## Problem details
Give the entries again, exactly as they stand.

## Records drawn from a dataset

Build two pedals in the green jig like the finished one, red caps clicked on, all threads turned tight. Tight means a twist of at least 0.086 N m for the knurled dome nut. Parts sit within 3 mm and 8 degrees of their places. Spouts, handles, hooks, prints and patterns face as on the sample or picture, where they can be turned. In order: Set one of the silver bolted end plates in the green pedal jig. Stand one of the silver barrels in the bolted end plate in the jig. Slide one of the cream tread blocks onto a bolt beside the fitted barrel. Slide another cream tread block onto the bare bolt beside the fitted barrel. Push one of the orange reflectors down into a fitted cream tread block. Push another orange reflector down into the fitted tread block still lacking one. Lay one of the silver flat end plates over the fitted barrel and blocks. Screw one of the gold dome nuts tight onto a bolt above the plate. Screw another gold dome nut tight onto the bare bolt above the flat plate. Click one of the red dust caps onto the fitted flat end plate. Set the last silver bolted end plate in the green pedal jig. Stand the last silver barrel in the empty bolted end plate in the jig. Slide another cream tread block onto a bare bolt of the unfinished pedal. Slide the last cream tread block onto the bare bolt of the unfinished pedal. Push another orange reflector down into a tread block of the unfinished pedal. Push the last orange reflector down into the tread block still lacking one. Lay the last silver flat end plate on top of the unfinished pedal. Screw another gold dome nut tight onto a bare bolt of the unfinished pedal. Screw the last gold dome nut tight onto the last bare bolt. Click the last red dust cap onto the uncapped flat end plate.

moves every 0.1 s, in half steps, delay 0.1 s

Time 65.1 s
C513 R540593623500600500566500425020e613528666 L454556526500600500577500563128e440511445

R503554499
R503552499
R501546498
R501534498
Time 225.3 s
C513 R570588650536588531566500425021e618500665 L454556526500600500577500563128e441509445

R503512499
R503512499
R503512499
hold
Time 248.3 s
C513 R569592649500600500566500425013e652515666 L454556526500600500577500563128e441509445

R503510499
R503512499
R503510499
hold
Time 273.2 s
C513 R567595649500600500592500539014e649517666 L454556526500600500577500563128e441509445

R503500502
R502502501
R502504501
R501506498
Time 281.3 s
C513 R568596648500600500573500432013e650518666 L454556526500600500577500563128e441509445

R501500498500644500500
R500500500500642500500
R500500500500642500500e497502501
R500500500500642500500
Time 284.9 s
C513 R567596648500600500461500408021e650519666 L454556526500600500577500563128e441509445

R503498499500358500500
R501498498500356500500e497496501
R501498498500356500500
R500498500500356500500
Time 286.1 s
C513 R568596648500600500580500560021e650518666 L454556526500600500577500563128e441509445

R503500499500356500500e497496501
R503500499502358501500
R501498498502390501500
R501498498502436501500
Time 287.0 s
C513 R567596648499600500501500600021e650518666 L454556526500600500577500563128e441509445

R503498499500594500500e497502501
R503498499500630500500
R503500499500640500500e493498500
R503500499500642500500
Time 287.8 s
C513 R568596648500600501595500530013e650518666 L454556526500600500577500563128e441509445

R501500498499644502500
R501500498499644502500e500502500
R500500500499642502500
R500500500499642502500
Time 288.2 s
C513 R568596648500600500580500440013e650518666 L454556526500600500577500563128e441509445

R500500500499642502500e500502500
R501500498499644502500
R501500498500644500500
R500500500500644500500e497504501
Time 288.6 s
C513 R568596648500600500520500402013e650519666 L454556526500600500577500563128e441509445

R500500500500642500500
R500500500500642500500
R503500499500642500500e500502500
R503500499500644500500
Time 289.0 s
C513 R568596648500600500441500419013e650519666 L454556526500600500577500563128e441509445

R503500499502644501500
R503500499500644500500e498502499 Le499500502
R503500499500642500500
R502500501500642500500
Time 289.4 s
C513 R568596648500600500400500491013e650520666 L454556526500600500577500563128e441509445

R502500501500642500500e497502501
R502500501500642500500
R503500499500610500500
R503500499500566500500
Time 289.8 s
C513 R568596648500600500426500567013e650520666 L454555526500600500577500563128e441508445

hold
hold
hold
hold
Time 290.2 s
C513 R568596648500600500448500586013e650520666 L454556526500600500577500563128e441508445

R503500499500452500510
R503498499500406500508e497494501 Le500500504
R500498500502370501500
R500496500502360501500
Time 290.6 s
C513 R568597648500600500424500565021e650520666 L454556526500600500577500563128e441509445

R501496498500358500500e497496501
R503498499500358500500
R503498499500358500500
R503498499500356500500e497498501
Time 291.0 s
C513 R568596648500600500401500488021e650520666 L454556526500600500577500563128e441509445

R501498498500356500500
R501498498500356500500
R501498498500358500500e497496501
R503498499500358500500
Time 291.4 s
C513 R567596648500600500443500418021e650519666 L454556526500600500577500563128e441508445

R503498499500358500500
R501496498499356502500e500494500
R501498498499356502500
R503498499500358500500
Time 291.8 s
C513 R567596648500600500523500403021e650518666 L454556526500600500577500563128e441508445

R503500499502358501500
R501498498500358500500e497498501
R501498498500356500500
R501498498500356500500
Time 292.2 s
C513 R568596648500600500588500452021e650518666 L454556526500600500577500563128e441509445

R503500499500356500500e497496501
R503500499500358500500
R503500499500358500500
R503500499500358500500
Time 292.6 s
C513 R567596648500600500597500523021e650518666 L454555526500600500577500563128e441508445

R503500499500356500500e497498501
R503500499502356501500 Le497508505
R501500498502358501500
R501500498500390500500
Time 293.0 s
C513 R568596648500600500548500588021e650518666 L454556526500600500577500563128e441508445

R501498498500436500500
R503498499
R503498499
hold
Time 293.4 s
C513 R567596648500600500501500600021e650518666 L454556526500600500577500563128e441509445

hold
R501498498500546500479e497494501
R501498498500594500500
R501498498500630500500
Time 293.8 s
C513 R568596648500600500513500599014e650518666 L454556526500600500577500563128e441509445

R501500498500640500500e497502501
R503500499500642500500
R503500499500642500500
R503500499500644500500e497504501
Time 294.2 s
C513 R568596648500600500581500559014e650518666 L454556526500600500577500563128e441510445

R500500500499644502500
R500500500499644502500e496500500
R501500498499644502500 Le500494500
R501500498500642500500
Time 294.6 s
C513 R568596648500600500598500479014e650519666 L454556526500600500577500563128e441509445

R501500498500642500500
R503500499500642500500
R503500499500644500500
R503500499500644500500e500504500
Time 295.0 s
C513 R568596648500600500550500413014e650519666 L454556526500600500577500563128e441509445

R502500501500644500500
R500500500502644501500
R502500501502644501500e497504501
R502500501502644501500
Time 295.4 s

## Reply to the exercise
Build two pedals in the green jig like the finished one, red caps clicked on, all threads turned tight. Tight means a twist of at least 0.086 N m for the knurled dome nut. Parts sit within 3 mm and 8 degrees of their places. Spouts, handles, hooks, prints and patterns face as on the sample or picture, where they can be turned. In order: Set one of the silver bolted end plates in the green pedal jig. Stand one of the silver barrels in the bolted end plate in the jig. Slide one of the cream tread blocks onto a bolt beside the fitted barrel. Slide another cream tread block onto the bare bolt beside the fitted barrel. Push one of the orange reflectors down into a fitted cream tread block. Push another orange reflector down into the fitted tread block still lacking one. Lay one of the silver flat end plates over the fitted barrel and blocks. Screw one of the gold dome nuts tight onto a bolt above the plate. Screw another gold dome nut tight onto the bare bolt above the flat plate. Click one of the red dust caps onto the fitted flat end plate. Set the last silver bolted end plate in the green pedal jig. Stand the last silver barrel in the empty bolted end plate in the jig. Slide another cream tread block onto a bare bolt of the unfinished pedal. Slide the last cream tread block onto the bare bolt of the unfinished pedal. Push another orange reflector down into a tread block of the unfinished pedal. Push the last orange reflector down into the tread block still lacking one. Lay the last silver flat end plate on top of the unfinished pedal. Screw another gold dome nut tight onto a bare bolt of the unfinished pedal. Screw the last gold dome nut tight onto the last bare bolt. Click the last red dust cap onto the uncapped flat end plate.

moves every 0.1 s, in half steps, delay 0.1 s

Time 65.1 s
C513 R540593623500600500566500425020e613528666 L454556526500600500577500563128e440511445

R503554499
R503552499
R501546498
R501534498
Time 225.3 s
C513 R570588650536588531566500425021e618500665 L454556526500600500577500563128e441509445

R503512499
R503512499
R503512499
hold
Time 248.3 s
C513 R569592649500600500566500425013e652515666 L454556526500600500577500563128e441509445

R503510499
R503512499
R503510499
hold
Time 273.2 s
C513 R567595649500600500592500539014e649517666 L454556526500600500577500563128e441509445

R503500502
R502502501
R502504501
R501506498
Time 281.3 s
C513 R568596648500600500573500432013e650518666 L454556526500600500577500563128e441509445

R501500498500644500500
R500500500500642500500
R500500500500642500500e497502501
R500500500500642500500
Time 284.9 s
C513 R567596648500600500461500408021e650519666 L454556526500600500577500563128e441509445

R503498499500358500500
R501498498500356500500e497496501
R501498498500356500500
R500498500500356500500
Time 286.1 s
C513 R568596648500600500580500560021e650518666 L454556526500600500577500563128e441509445

R503500499500356500500e497496501
R503500499502358501500
R501498498502390501500
R501498498502436501500
Time 287.0 s
C513 R567596648499600500501500600021e650518666 L454556526500600500577500563128e441509445

R503498499500594500500e497502501
R503498499500630500500
R503500499500640500500e493498500
R503500499500642500500
Time 287.8 s
C513 R568596648500600501595500530013e650518666 L454556526500600500577500563128e441509445

R501500498499644502500
R501500498499644502500e500502500
R500500500499642502500
R500500500499642502500
Time 288.2 s
C513 R568596648500600500580500440013e650518666 L454556526500600500577500563128e441509445

R500500500499642502500e500502500
R501500498499644502500
R501500498500644500500
R500500500500644500500e497504501
Time 288.6 s
C513 R568596648500600500520500402013e650519666 L454556526500600500577500563128e441509445

R500500500500642500500
R500500500500642500500
R503500499500642500500e500502500
R503500499500644500500
Time 289.0 s
C513 R568596648500600500441500419013e650519666 L454556526500600500577500563128e441509445

R503500499502644501500
R503500499500644500500e498502499 Le499500502
R503500499500642500500
R502500501500642500500
Time 289.4 s
C513 R568596648500600500400500491013e650520666 L454556526500600500577500563128e441509445

R502500501500642500500e497502501
R502500501500642500500
R503500499500610500500
R503500499500566500500
Time 289.8 s
C513 R568596648500600500426500567013e650520666 L454555526500600500577500563128e441508445

hold
hold
hold
hold
Time 290.2 s
C513 R568596648500600500448500586013e650520666 L454556526500600500577500563128e441508445

R503500499500452500510
R503498499500406500508e497494501 Le500500504
R500498500502370501500
R500496500502360501500
Time 290.6 s
C513 R568597648500600500424500565021e650520666 L454556526500600500577500563128e441509445

R501496498500358500500e497496501
R503498499500358500500
R503498499500358500500
R503498499500356500500e497498501
Time 291.0 s
C513 R568596648500600500401500488021e650520666 L454556526500600500577500563128e441509445

R501498498500356500500
R501498498500356500500
R501498498500358500500e497496501
R503498499500358500500
Time 291.4 s
C513 R567596648500600500443500418021e650519666 L454556526500600500577500563128e441508445

R503498499500358500500
R501496498499356502500e500494500
R501498498499356502500
R503498499500358500500
Time 291.8 s
C513 R567596648500600500523500403021e650518666 L454556526500600500577500563128e441508445

R503500499502358501500
R501498498500358500500e497498501
R501498498500356500500
R501498498500356500500
Time 292.2 s
C513 R568596648500600500588500452021e650518666 L454556526500600500577500563128e441509445

R503500499500356500500e497496501
R503500499500358500500
R503500499500358500500
R503500499500358500500
Time 292.6 s
C513 R567596648500600500597500523021e650518666 L454555526500600500577500563128e441508445

R503500499500356500500e497498501
R503500499502356501500 Le497508505
R501500498502358501500
R501500498500390500500
Time 293.0 s
C513 R568596648500600500548500588021e650518666 L454556526500600500577500563128e441508445

R501498498500436500500
R503498499
R503498499
hold
Time 293.4 s
C513 R567596648500600500501500600021e650518666 L454556526500600500577500563128e441509445

hold
R501498498500546500479e497494501
R501498498500594500500
R501498498500630500500
Time 293.8 s
C513 R568596648500600500513500599014e650518666 L454556526500600500577500563128e441509445

R501500498500640500500e497502501
R503500499500642500500
R503500499500642500500
R503500499500644500500e497504501
Time 294.2 s
C513 R568596648500600500581500559014e650518666 L454556526500600500577500563128e441510445

R500500500499644502500
R500500500499644502500e496500500
R501500498499644502500 Le500494500
R501500498500642500500
Time 294.6 s
C513 R568596648500600500598500479014e650519666 L454556526500600500577500563128e441509445

R501500498500642500500
R503500499500642500500
R503500499500644500500
R503500499500644500500e500504500
Time 295.0 s
C513 R568596648500600500550500413014e650519666 L454556526500600500577500563128e441509445

R502500501500644500500
R500500500502644501500
R502500501502644501500e497504501
R502500501502644501500
Time 295.4 s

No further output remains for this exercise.